Woundering if anyone can answer this question. So are there ever instances where a grad student would teach their own course while they are in their program? I'm going into an MA program, there is no PhD program in the department, and curious what might happen. Have read elsewhere on the boards that grad students do teach their own courses. Also, anyone know what the deal is with summer courses? Can you get to teach those in an MA?

At my current school, grad students can be employed as "Teaching Fellows" and are paid a standard rate to teach a course (~$7800 per 12-week course) instead of an hourly rate like TAs. TFs are responsible for planning and delivering a course to undergraduates, but they may be supervised/guided by a faculty member. For example, there may be a faculty member in charge of Course 101 and 3 graduate students employed as TFs to teach 3 sections. TFs may also be assigned other graduate students as TAs for the course. TFs would definitely count as strong "teaching experience" because you work almost like a sessional lecturer (i.e. preparing your own lectures and syllabus). However, TFs are much more common in the humanities and social sciences here -- my department (physics) has no TFs.

I think TA experience would be helpful, but it's not going to be as good as something like the above, and with only TA experience, you will probably not be as competitive amongst other applicants who did not go to grad school and went for a career in teaching instead. But, TA experience isn't worthless, you should be sure to describe your roles clearly and let them decide if they will count it as teaching experience or not.
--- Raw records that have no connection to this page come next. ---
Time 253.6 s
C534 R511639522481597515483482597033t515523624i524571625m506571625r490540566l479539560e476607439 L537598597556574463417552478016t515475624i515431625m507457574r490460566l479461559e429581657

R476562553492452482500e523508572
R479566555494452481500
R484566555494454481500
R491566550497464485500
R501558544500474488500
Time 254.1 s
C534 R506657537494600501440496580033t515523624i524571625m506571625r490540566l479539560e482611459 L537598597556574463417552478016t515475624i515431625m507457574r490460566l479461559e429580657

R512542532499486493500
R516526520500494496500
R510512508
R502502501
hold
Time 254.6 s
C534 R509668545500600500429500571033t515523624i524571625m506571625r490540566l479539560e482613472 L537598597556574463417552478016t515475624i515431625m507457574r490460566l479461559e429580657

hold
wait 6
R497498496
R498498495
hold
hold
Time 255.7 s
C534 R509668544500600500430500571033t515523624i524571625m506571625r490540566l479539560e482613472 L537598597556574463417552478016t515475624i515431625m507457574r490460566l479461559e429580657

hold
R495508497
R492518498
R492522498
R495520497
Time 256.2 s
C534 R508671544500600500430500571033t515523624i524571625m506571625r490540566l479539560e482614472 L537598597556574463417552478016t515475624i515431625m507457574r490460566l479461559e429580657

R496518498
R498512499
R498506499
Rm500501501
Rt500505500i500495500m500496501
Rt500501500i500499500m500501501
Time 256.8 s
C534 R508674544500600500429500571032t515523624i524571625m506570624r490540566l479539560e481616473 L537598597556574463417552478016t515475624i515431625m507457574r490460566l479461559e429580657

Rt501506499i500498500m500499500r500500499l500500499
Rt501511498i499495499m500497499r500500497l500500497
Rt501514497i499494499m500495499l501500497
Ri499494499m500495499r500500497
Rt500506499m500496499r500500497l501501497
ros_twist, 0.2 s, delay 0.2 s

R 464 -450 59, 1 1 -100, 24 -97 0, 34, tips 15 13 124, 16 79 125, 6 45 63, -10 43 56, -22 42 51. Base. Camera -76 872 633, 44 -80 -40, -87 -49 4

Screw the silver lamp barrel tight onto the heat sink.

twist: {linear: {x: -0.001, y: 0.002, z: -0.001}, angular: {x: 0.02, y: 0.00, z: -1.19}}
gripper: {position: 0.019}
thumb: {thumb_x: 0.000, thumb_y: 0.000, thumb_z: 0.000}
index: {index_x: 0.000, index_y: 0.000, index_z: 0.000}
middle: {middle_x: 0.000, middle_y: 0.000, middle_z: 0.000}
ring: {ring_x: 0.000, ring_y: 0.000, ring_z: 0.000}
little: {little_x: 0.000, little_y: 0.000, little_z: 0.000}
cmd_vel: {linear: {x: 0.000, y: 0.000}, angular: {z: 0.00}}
However, if you are serious about a career in teaching, consider volunteering in your free time (ha) to get more experience. In my home province, in order to get into the B. Education program, applicants need to have 2 solid cases of working with youths in a teaching capacity (e.g. Scout leader, teach Sunday school, etc.) If you are competing with people who are/were in the Education stream, they would have lots of experience like this and you should try to get some too!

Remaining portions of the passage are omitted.